你現在所處的地方,是我的世界,在這裡,我是主宰者,你的生死,你的一切,完全由我來掌控。”
“哼,吹。”雄雞不屑。
“我給你兩個選擇,第一,你臣服於我。絕對服從於我,為我作戰,為我犧牲。作為交換,我容許你在幾年內繼續享用血精,提升自我,繼續在厄土裡生存,昇華自我,我給你我所能給你的一切,助你成長,助你擁有在外面的世界生存的能力,助你開發智力,成長為世人敬畏的墳主。
第二,我毀滅你,煉化你,把你變成你周邊這些人的食物。我毀滅你的肉身,重新協助兩界血精塑造一具全新的肉身,全新的靈智。雖然會耗費些時間,但我有的是時間,我等得起。”

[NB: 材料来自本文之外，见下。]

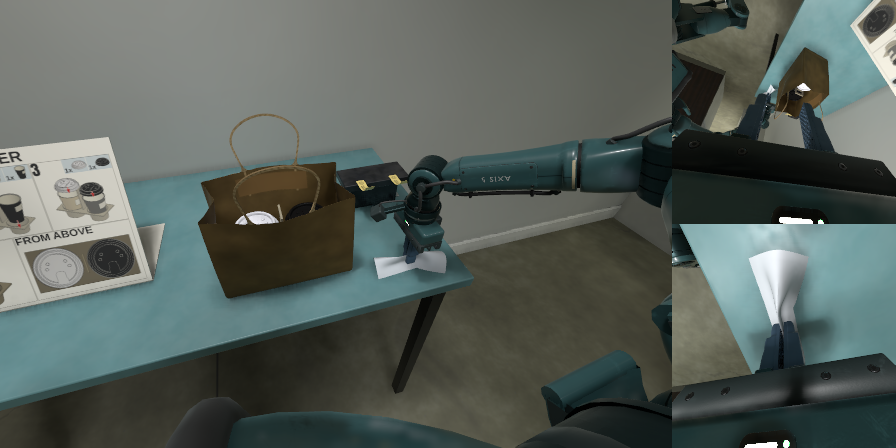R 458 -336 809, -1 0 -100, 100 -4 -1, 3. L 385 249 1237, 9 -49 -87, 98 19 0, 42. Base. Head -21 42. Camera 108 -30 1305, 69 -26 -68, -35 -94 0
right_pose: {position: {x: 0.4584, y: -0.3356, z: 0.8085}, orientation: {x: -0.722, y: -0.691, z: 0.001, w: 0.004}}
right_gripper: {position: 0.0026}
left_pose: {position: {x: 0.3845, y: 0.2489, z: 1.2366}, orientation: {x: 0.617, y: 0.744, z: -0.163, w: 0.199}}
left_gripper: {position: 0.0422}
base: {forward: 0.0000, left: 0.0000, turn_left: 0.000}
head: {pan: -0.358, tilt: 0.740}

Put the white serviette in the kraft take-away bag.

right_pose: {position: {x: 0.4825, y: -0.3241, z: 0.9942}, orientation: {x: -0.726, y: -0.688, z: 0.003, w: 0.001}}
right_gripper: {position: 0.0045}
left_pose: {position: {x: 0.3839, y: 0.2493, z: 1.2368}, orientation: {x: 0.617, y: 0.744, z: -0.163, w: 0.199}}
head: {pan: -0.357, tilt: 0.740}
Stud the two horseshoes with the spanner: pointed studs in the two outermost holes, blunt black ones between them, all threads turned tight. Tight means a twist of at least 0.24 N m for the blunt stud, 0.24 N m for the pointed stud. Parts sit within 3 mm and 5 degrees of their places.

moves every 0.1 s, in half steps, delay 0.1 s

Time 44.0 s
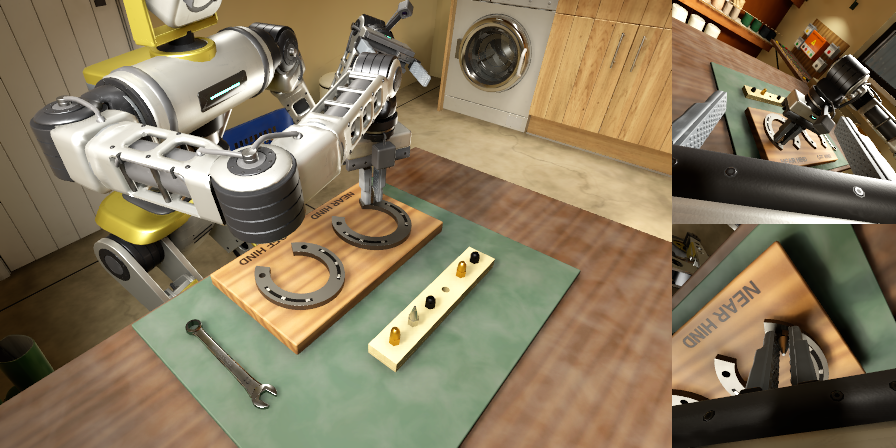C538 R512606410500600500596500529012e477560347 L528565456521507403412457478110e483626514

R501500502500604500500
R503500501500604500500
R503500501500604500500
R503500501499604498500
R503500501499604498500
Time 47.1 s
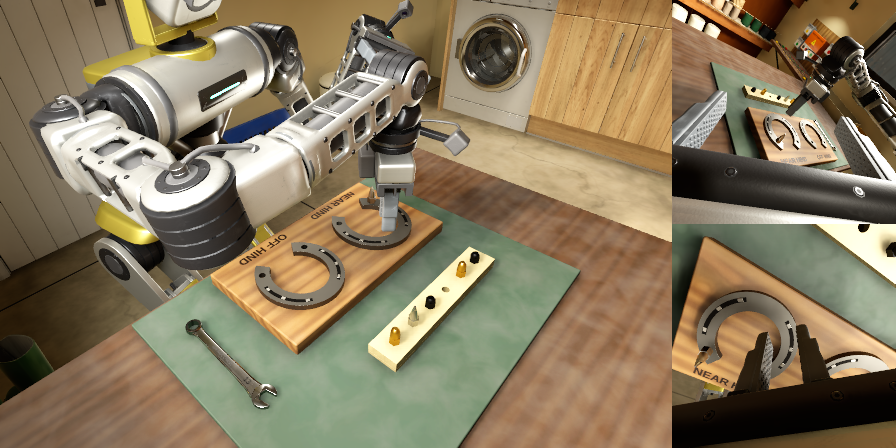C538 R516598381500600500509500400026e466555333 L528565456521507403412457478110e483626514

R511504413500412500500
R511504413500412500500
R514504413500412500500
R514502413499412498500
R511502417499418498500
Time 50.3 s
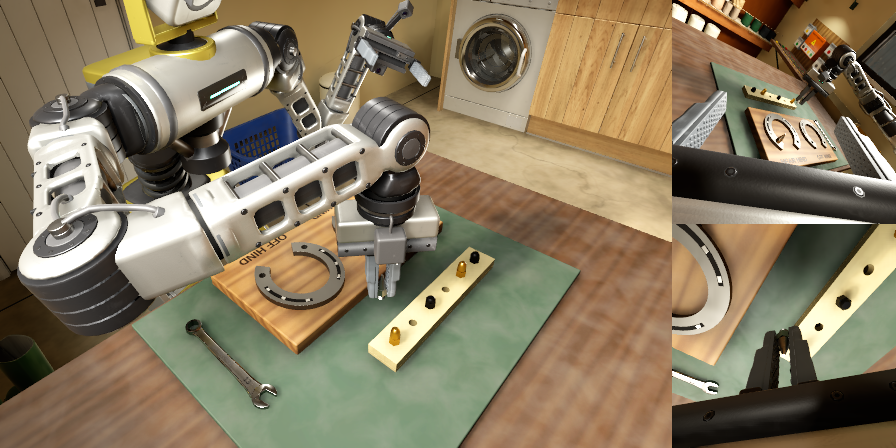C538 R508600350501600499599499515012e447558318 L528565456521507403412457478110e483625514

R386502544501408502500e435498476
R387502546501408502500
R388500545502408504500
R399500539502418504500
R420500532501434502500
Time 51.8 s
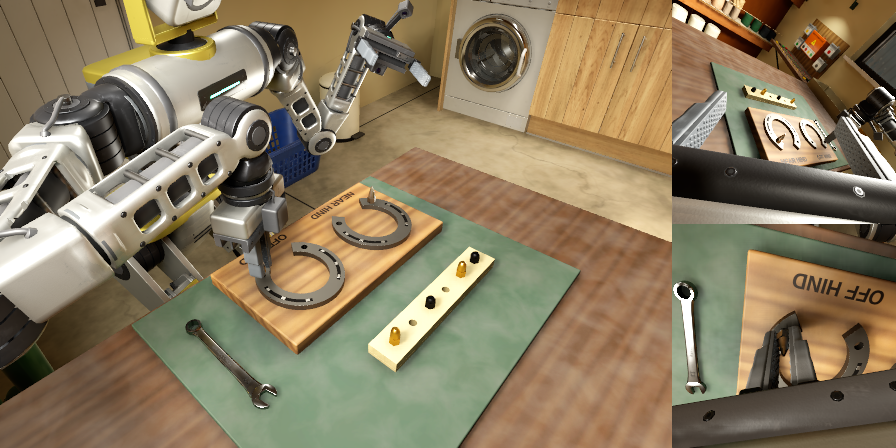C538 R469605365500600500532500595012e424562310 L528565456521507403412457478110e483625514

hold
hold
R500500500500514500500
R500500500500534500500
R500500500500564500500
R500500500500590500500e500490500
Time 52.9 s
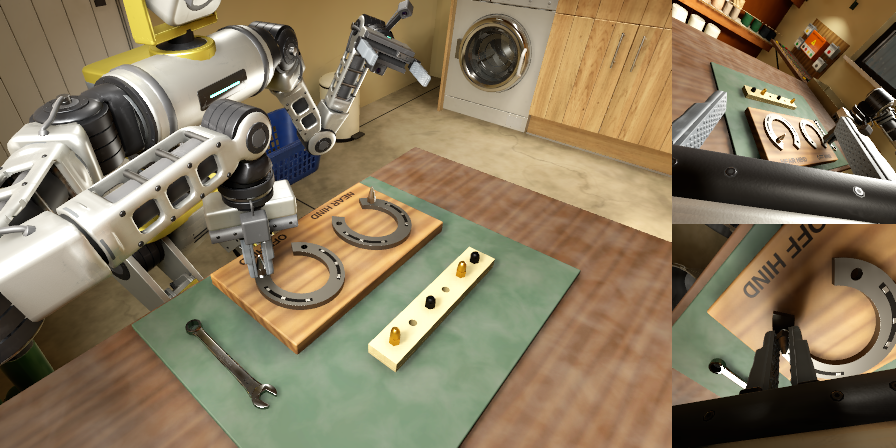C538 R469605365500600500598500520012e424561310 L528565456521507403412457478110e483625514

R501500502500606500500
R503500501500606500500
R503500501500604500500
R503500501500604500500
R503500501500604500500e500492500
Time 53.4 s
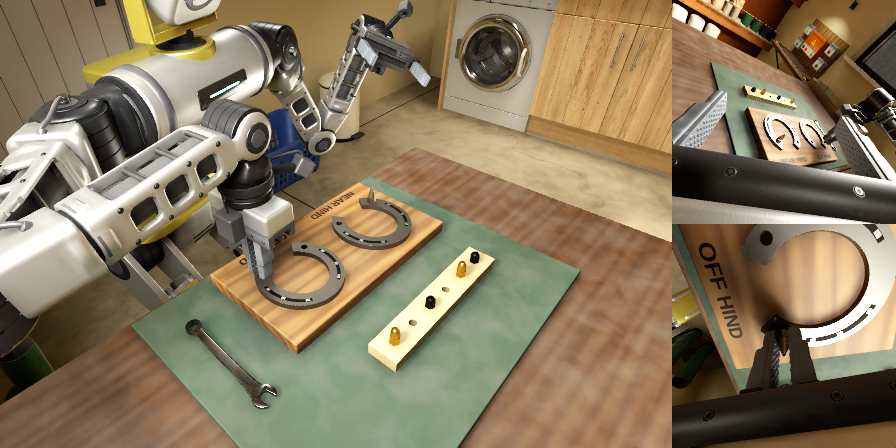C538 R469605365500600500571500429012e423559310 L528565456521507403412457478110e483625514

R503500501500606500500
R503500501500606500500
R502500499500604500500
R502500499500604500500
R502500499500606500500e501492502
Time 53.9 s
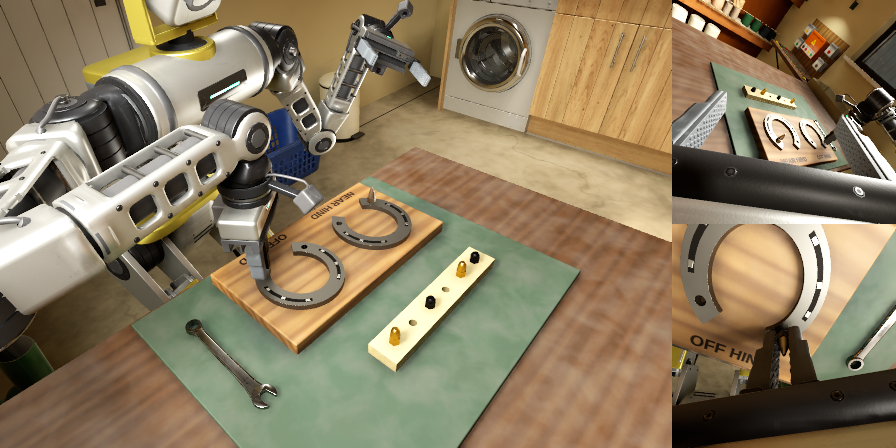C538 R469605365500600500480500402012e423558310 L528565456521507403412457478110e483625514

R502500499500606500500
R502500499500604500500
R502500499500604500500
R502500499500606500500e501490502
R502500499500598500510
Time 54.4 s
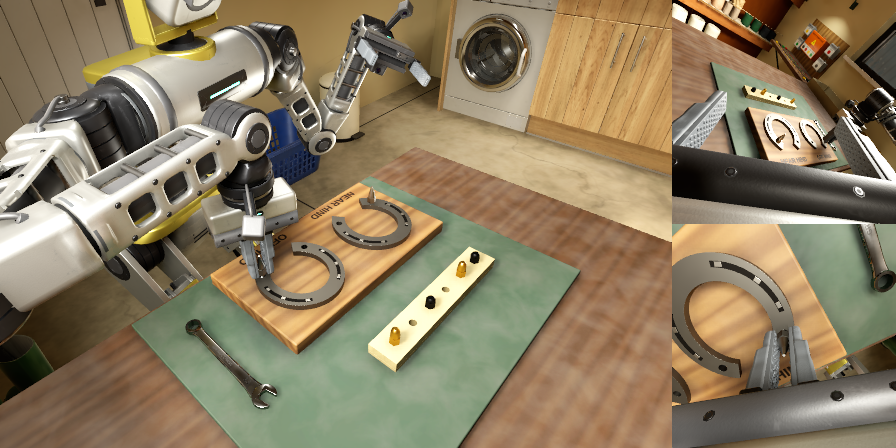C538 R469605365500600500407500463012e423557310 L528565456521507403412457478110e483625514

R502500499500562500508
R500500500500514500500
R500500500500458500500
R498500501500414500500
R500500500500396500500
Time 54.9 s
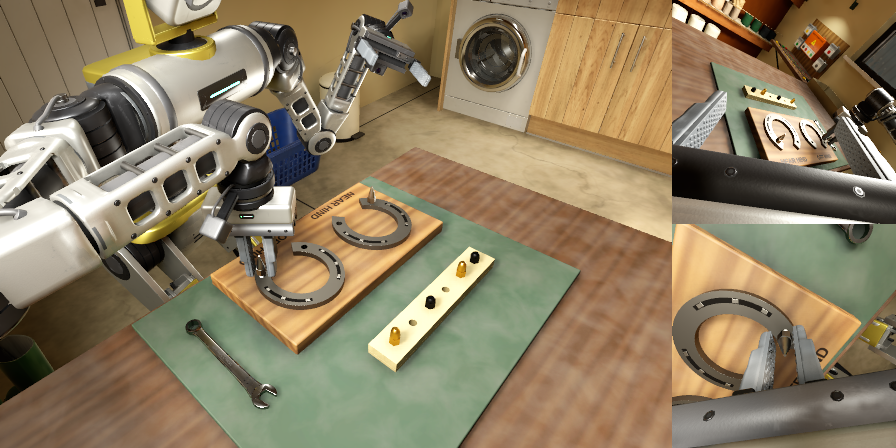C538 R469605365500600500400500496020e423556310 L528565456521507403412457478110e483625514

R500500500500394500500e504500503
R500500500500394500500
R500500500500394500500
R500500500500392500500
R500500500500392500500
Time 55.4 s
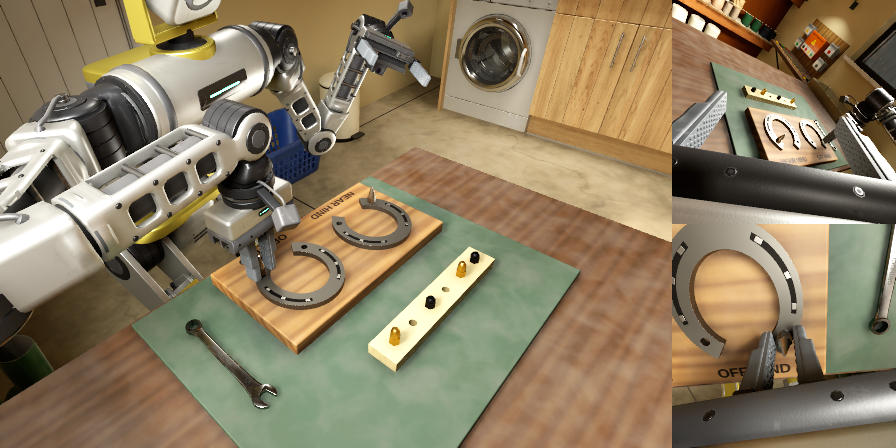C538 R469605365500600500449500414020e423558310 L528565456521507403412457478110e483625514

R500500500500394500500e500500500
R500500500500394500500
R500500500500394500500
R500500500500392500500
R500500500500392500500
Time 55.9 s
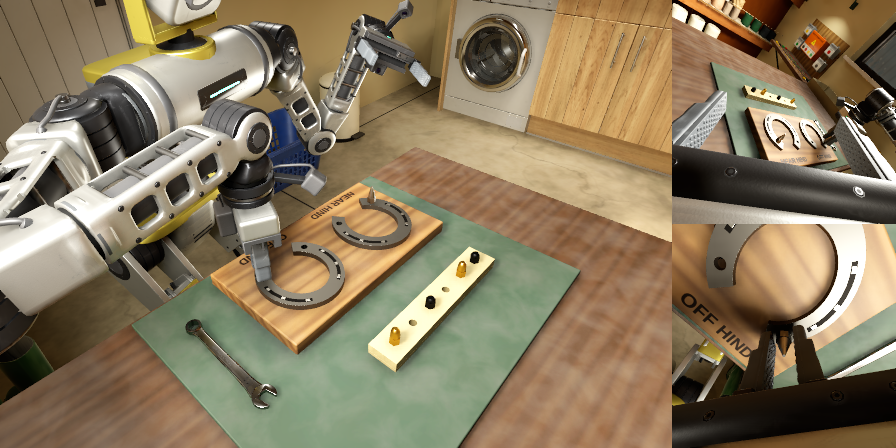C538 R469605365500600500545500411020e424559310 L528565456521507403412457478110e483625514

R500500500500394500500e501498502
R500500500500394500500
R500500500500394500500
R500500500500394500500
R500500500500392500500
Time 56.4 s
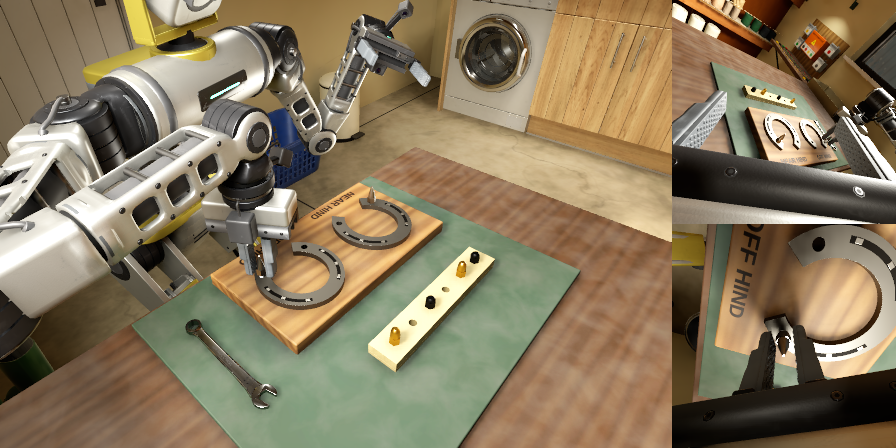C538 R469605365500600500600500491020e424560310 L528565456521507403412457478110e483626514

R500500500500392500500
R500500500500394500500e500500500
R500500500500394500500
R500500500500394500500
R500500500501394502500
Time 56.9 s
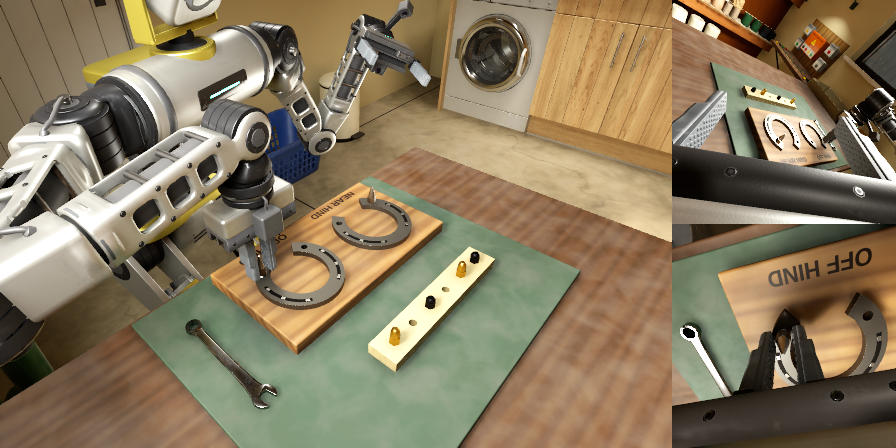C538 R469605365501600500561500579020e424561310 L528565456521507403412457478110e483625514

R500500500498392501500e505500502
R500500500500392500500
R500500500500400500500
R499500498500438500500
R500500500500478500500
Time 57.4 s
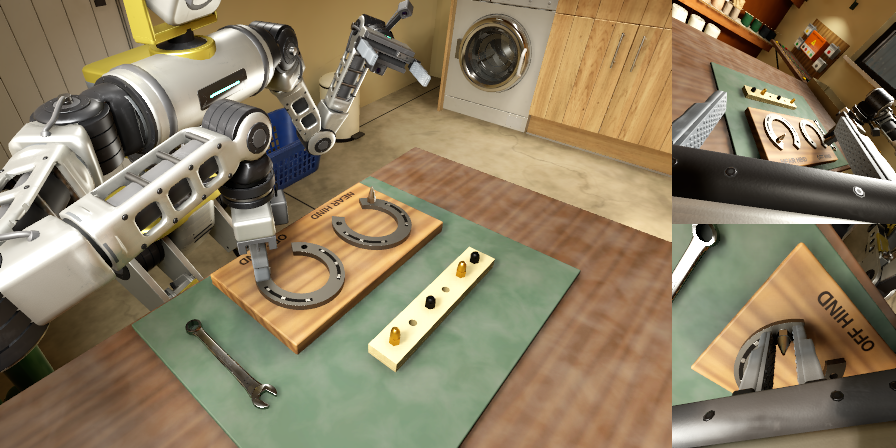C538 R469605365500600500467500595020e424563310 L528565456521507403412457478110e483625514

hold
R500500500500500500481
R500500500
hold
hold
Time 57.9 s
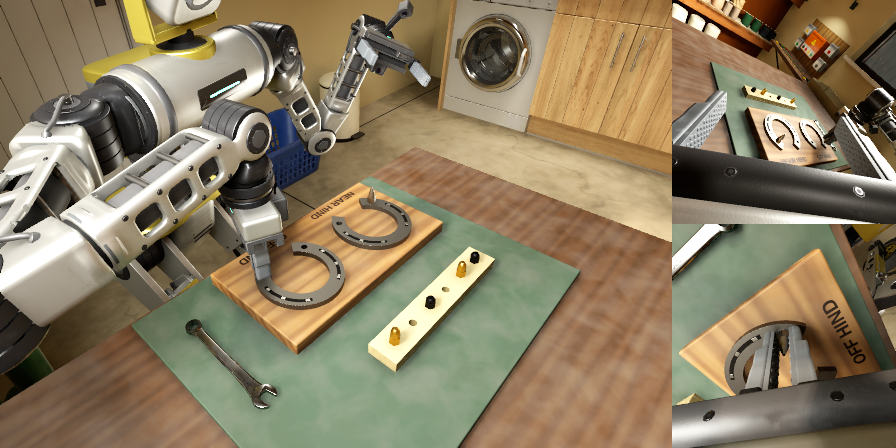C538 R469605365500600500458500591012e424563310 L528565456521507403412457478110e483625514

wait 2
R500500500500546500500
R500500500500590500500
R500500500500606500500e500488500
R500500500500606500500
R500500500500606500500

“你別嚇唬我!我……不怕……”雄雞驕傲的仰頭,可心裡微微打顫。這怪物說的一驚一乍的,怎麼跟真的一樣?
“收拾他!”唐焱斷然下令。
“嗷吼。”各路鬼主,各方墳主,集體發威,震顫了空間。
雄雞眼珠子一哆嗦,嗷的聲:“別!!好商量!”
“我要你的決定。”唐焱冷冷俯瞰著他。
“我……”
“收拾他!”唐焱再度下令。
“停!我……我語言有障礙,就,就不能,讓我,緩緩?”
“你的決定!”
“我……我……”雄雞長了張嘴,心裡罵翻了天,可想想唐焱的話語,再想他挪走數百公里厄土時的情景,再看四周凶神惡煞的怪物,憋了半天,終於憋出一句。“臣服。”
“收拾他。”唐焱轉身離開。
“啊?喂,喂,我說臣服!你聾啊!我說了臣服。”雄雞當場急了。
“好好收拾。”唐焱已經遠遠離開,留下摩拳擦掌的鬼主和墳主。
“嘿嘿。”他們都瞭解唐焱的性情,自然明白意思——收拾他,讓他知道這裡的厲害,讓他知道是誰主人,讓他老老實實別想著反抗。
“額……我們……談談?我,不嫌你們醜。”雄雞試探性的縮了縮脖子。